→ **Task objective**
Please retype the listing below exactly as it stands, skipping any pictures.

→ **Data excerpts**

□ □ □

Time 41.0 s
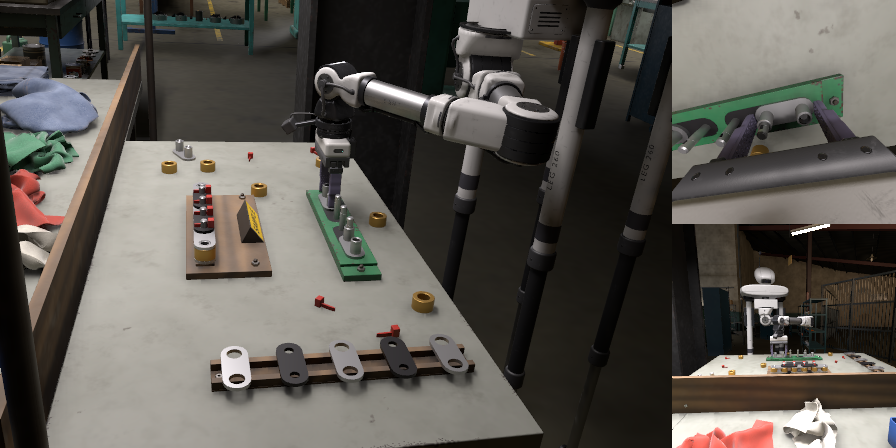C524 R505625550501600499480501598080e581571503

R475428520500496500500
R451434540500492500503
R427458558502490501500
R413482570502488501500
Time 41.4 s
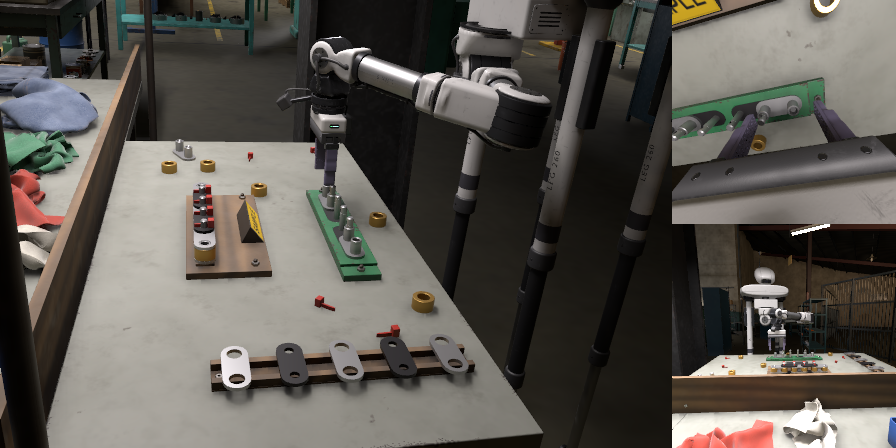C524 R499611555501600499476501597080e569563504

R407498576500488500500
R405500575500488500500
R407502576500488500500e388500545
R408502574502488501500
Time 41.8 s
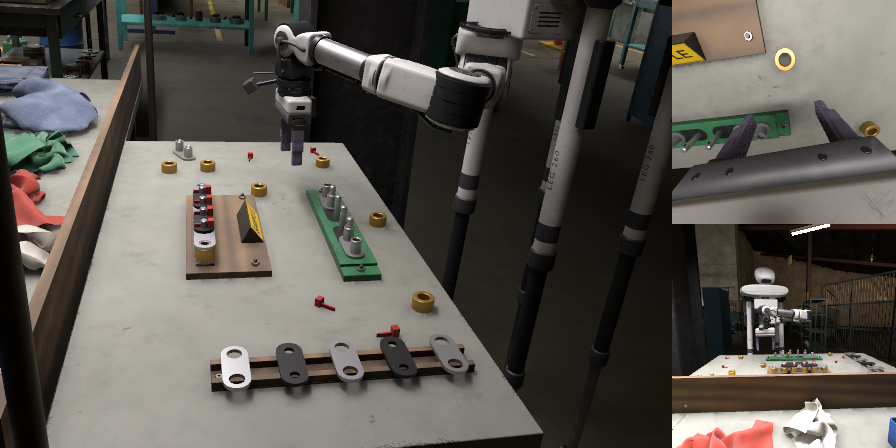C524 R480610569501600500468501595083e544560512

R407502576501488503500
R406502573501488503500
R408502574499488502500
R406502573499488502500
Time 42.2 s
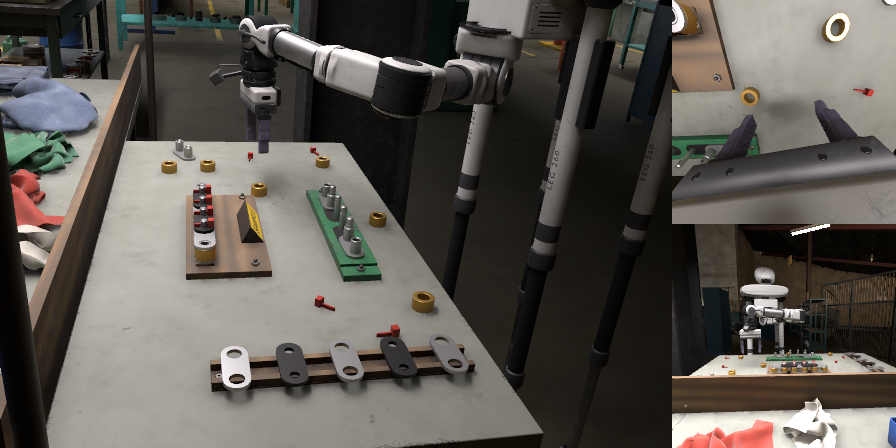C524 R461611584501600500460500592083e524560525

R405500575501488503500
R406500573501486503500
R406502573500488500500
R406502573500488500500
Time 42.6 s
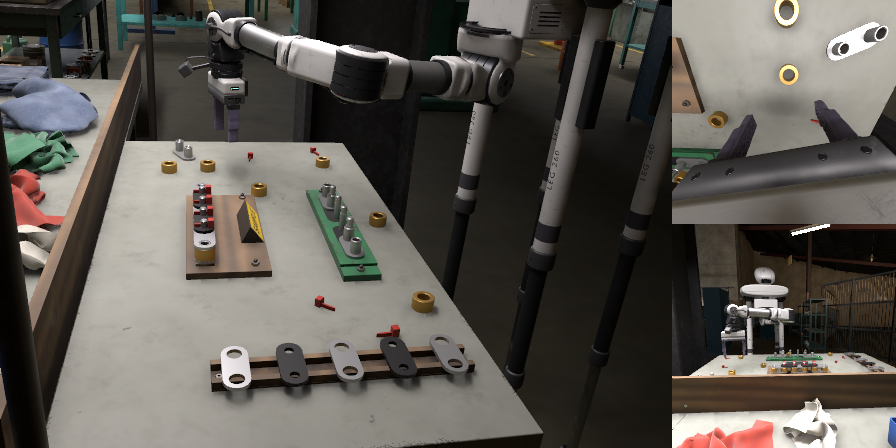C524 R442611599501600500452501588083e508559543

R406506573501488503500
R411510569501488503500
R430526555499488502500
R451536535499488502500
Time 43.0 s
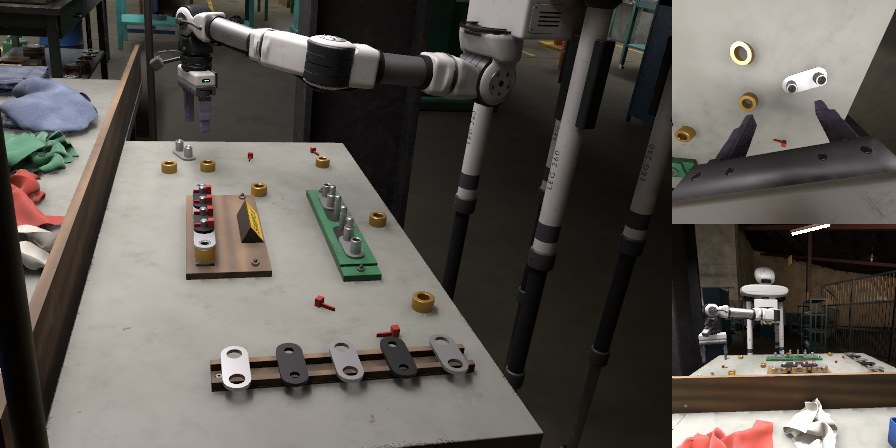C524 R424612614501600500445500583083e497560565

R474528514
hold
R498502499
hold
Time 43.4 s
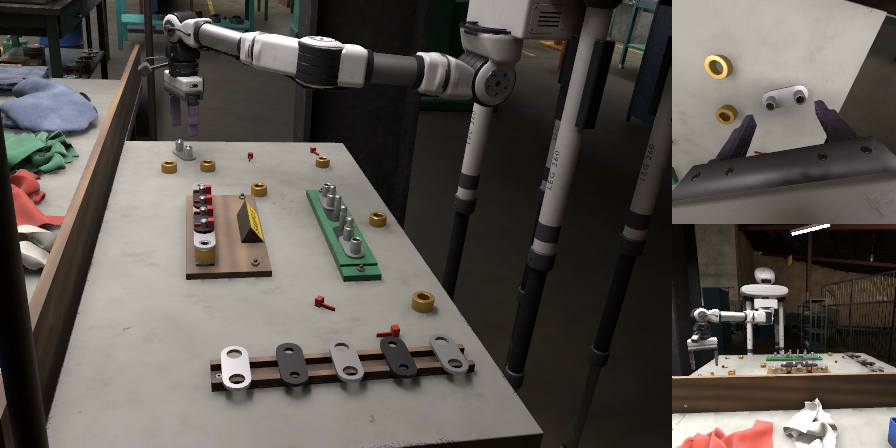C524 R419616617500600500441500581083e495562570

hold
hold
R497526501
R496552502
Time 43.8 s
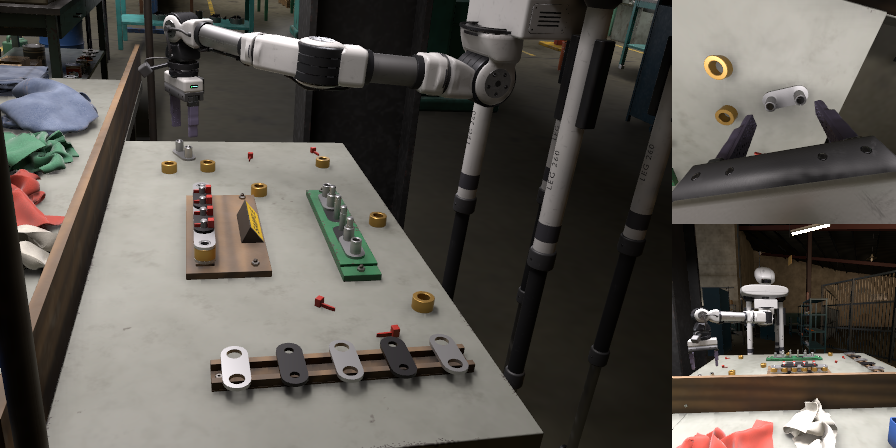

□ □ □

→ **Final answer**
Time 41.0 s
C524 R505625550501600499480501598080e581571503

R475428520500496500500
R451434540500492500503
R427458558502490501500
R413482570502488501500
Time 41.4 s
C524 R499611555501600499476501597080e569563504

R407498576500488500500
R405500575500488500500
R407502576500488500500e388500545
R408502574502488501500
Time 41.8 s
C524 R480610569501600500468501595083e544560512

R407502576501488503500
R406502573501488503500
R408502574499488502500
R406502573499488502500
Time 42.2 s
C524 R461611584501600500460500592083e524560525

R405500575501488503500
R406500573501486503500
R406502573500488500500
R406502573500488500500
Time 42.6 s
C524 R442611599501600500452501588083e508559543

R406506573501488503500
R411510569501488503500
R430526555499488502500
R451536535499488502500
Time 43.0 s
C524 R424612614501600500445500583083e497560565

R474528514
hold
R498502499
hold
Time 43.4 s
C524 R419616617500600500441500581083e495562570

hold
hold
R497526501
R496552502
Time 43.8 s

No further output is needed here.